Third-base prospect Andy Marte, who was a key part of the trade that send Coco Crisp to the Red Sox earlier this season, was promoted to the Indians from Triple-A Buffalo on Friday, with utility infielder Ramon Vazquez optioned back to the Bisons.


Marte, acquired along with reliever Guillermo Mota and catcher Kelly Shoppach in the trade that sent Crisp, David Riske and Josh Bard to Boston, has been generally regarded as the Tribe’s third baseman for ’07. At the time of the trade, the club said he’d need some more Triple-A seasoning before he’d be big-league ready, and he proved as much with a slump at the plate at the outset of ’06.

In recent weeks, though, Marte has been as productive as they come. He earned International League Player of the Month honors in June by batting .304 with 10 homers and 22 RBIs. Earlier this month, he took home the Home Run Derby crown at the Triple-A All-Star Game in Toledo.

For the season, Marte has hit .261 with 15 homers and 46 RBIs. He’s made 19 errors in the field.

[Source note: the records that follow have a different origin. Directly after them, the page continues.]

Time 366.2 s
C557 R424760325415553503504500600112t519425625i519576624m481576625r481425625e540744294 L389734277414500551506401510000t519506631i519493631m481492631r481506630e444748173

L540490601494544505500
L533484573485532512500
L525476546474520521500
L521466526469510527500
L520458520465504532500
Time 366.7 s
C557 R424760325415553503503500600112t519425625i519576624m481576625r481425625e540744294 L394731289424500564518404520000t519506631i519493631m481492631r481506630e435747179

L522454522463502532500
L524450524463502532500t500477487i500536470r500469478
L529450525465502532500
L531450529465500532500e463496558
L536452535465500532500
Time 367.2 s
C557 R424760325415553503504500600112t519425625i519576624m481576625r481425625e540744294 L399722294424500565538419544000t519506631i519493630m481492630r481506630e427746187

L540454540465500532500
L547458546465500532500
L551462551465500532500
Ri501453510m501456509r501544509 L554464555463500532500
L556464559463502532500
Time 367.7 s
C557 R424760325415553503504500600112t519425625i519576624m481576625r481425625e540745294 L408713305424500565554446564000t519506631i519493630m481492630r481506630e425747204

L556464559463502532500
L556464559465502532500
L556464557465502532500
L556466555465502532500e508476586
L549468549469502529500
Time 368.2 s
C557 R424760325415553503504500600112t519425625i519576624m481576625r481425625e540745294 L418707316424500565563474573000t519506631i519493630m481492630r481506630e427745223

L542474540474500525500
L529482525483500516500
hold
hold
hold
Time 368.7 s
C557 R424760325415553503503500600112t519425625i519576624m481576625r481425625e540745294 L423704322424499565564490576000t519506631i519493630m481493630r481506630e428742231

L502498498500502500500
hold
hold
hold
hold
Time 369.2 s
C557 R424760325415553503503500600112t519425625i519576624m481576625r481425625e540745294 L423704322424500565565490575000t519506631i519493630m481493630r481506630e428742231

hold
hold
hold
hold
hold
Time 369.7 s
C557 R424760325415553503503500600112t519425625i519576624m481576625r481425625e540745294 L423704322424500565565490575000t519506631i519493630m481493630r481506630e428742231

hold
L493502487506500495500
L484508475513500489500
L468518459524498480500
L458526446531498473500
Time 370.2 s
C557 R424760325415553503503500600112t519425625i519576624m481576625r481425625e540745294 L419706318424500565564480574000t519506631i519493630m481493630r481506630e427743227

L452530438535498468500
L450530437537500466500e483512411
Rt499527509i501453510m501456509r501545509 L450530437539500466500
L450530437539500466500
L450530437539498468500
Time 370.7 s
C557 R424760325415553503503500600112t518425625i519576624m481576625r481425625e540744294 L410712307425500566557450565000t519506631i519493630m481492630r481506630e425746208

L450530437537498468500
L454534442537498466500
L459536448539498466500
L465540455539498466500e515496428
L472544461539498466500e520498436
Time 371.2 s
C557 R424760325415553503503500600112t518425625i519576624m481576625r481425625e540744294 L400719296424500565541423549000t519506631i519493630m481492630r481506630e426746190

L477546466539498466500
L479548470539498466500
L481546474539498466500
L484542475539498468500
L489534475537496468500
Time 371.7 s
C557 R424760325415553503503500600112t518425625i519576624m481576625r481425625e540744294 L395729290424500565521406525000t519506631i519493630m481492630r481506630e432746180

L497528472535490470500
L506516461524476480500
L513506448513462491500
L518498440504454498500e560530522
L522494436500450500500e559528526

Marte will be splitting time with Aaron “Bleeping” Boone for the time being and, barring a major meltdown, should get a chance to be Cleveland’s everyday 3b in 2007.

There was a time when Marte was all Braves fans could talk about. He was considered the team’s best prospect. But the Braves needed a shortstop this season after they lost Rafael Furcal to the Dodgers, so they traded Marte to the Red Sox for Edgar Renteria (who has been awesome) and the Sox went and traded Marte to the Indians for Coco (who has been good when healthy).

Now Marte is finally getting his big break. Indians fans, hold your collective breath.

No Responses to “Marte gets the call-up”

  1. I recently interviewed a psychologist who travels with the A’s, Angels and Nats. Much of what these guys deal with is stress relief relating to marital issues, anxiety caused by media/fans/numbers and even drug related issues. They also work closely with coaches to influence which methods of coaching will work best with certain players and problems.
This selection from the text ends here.